Operating system and Environment details

AlmaLinux release 9.4 (Seafoam Ocelot)

/etc/nomad/base.hcl:

telemetry {
..
  prometheus_metrics = "true"
  publish_allocation_metrics = "true"
  publish_node_metrics = "true"

..
}

Issue

After upgrading nomad from 1.8.4 to 1.9.1 allocation metrics like nomad_client_allocs_memory_usage appear not to be properly emitted (or only for several seconds - i am using prometheus to scrape them).

Reproduction steps

  1. Enable telemetry
  2. Start any allocation
  3. Collect metrics

Expected Result

Allocation metrics are available.

Actual Result

Allocation metrics are available sporadically (at best). See the attached screenshot - nomad was upgraded on Oct 24th.

This is how it looks in prometheus since then:
nomad no alloc metrics

@Himura2la
Copy link

Himura2la commented Nov 1, 2024

We have the same issue with allocation metrics after updating from 1.8.2 to 1.9.1:
image
query: avg_over_time(nomad_client_allocs_memory_usage[10m]) / avg_over_time(nomad_client_allocs_memory_allocated[10m])

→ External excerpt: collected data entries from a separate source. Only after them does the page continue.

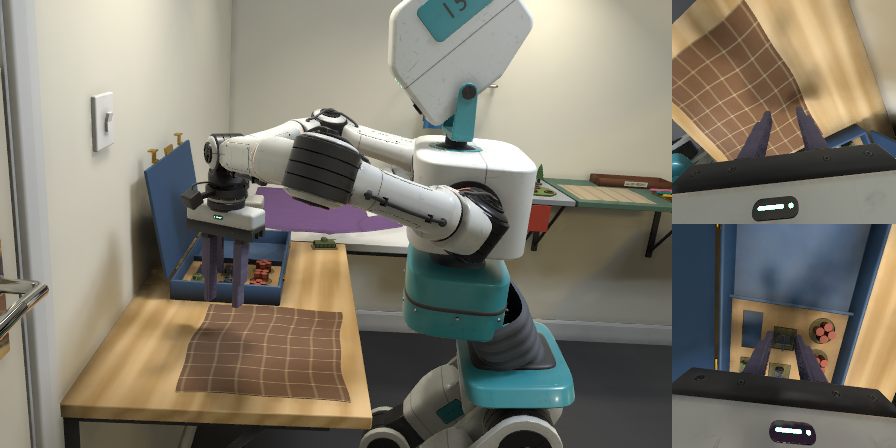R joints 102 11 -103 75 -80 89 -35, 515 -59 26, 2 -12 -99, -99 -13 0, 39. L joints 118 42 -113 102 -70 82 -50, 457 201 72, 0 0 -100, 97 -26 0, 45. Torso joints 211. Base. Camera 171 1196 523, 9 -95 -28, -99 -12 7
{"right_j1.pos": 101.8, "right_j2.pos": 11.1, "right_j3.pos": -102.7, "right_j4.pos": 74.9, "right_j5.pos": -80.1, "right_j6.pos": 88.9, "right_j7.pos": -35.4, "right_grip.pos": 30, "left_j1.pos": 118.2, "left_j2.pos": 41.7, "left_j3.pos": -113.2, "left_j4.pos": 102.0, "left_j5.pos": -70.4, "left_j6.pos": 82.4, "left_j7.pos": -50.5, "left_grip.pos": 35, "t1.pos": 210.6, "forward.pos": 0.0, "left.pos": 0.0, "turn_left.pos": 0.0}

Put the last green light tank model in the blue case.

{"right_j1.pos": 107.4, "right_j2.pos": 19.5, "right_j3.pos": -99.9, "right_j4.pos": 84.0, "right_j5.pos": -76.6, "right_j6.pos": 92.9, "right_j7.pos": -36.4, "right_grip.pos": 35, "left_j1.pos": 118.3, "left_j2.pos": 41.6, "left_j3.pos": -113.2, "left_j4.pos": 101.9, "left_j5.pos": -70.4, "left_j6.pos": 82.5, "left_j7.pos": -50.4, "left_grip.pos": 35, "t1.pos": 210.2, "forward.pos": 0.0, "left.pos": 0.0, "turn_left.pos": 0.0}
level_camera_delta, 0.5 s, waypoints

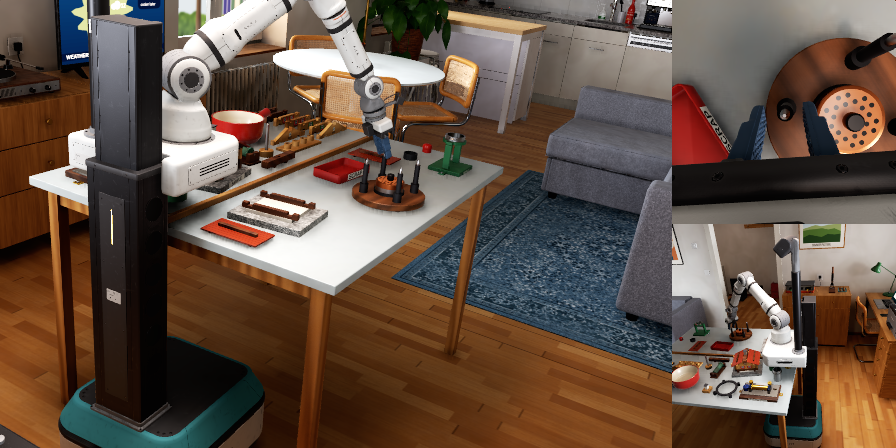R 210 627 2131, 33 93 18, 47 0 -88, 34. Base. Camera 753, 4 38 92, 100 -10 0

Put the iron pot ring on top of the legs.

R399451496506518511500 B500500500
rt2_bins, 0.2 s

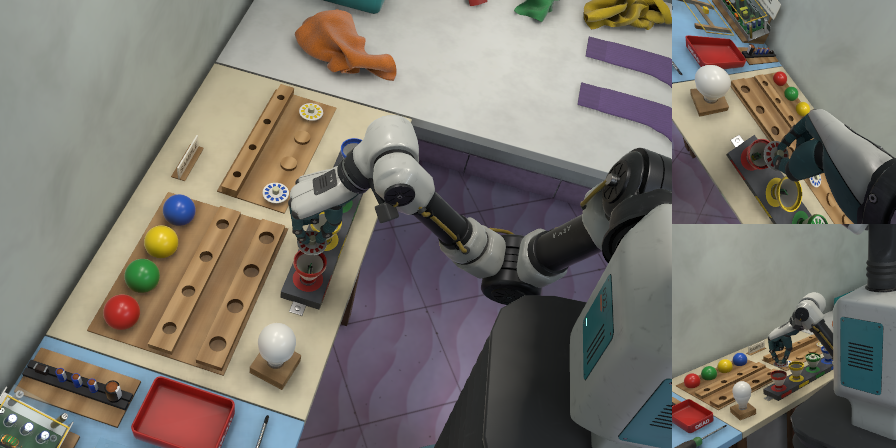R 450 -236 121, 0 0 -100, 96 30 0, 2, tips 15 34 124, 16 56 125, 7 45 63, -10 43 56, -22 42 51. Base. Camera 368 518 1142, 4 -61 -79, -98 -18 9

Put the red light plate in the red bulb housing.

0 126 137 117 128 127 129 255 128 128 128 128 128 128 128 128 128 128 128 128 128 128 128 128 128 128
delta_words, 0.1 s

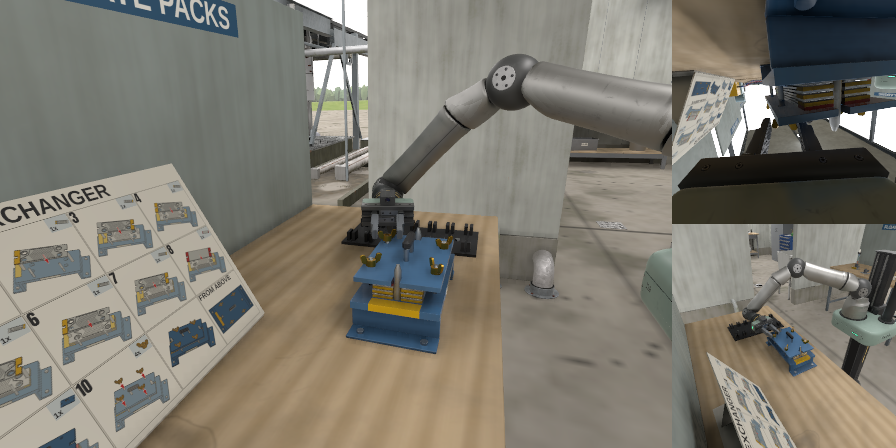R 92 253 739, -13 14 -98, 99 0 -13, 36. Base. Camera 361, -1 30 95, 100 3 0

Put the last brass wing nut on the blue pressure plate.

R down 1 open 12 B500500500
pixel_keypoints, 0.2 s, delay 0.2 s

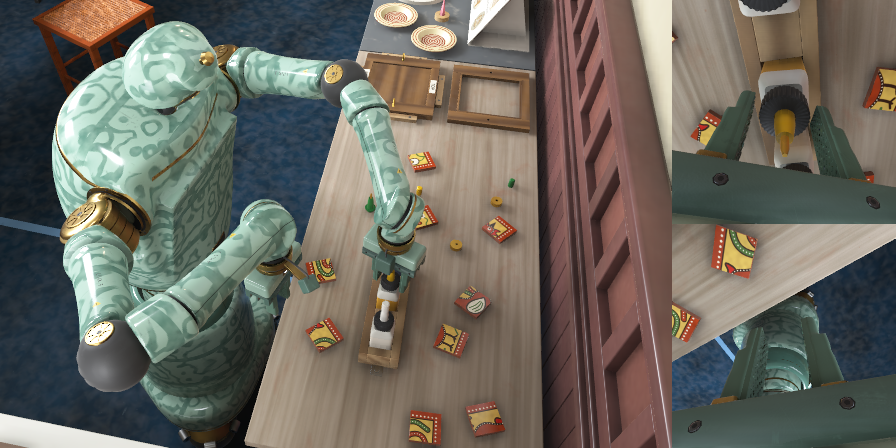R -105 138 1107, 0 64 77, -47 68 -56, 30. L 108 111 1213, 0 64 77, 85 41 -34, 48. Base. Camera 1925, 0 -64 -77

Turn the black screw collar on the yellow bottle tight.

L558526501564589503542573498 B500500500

They are returned irregularly, and often values are zero.

our configs:

telemetry {
  collection_interval = "30s"
  disable_hostname = true
  prometheus_metrics = true
  publish_allocation_metrics = true
  publish_node_metrics = true
}
global:
  scrape_interval:     1m
  scrape_timeout:     20s
  evaluation_interval: 1m

  - job_name: nomad
    static_configs:
      - targets:
        # ...
    scheme: https
    metrics_path: /v1/metrics
    params:
      format: [prometheus]
    tls_config:
      insecure_skip_verify: true
    relabel_configs:
      - source_labels: [__address__]
        target_label: instance
      # ...

Operating system: Debian 12, amd64

@jrasell
Copy link
Member

jrasell commented Nov 4, 2024

Hi @Himura2la and @dosera and thanks for raising this issue. I have been unable to reproduce this on macOS or Ubuntu 24.04 using the steps below. Could you please provide a minimal job specification that would help reproduce this along with any other relevant information?

Example agent config:

telemetry {
  prometheus_metrics         = "true"
  publish_allocation_metrics = "true"
  publish_node_metrics       = "true"
}

Example job:

job "example" {

  group "cache" {
    network {
      mode = "bridge"
      port "db" {
        to = 6379
      }
    }

    task "redis" {
      driver = "docker"

      config {
        image          = "redis:7"
        ports          = ["db"]
        auth_soft_fail = true
      }

      identity {
        env  = true
        file = true
      }

      resources {
        cpu    = 500
        memory = 256
      }
    }
  }
}

Example test command:

while true; do
> curl -s localhost:4646/v1/metrics | jq '.Gauges | .[] | select(.Name | contains("nomad.client.allocs.memory.usage")) |.Value'
> curl -s 'localhost:4646/v1/metrics?format=prometheus' |grep 'nomad.client.allocs.memory.usage{' |awk '{print $2}'
> sleep 2
> done

@Himura2la
Copy link

Himura2la commented Nov 4, 2024

I'm afraid your validation method is not relevant to the issue, because it's best visible on a long term run.
I think you can simply follow this tutorial https://developer.hashicorp.com/nomad/tutorials/manage-clusters/prometheus-metrics and see how it's going with 5-10 jobs that consume something for several hours

@jedd
Copy link

jedd commented Nov 5, 2024

I'm seeing the same thing with 4 x boxes I upgraded to 1.9.1 from 1.9.0
2024-10-18 - upgraded from 1.8.4 to 1.9.0 - no issues observed at this time
2024-10-25 - upgraded from 1.9.0 to 1.9.1 - from this point I am seeing a lot of gaps in the data - image attached

I'm using Debian testing on all four machines.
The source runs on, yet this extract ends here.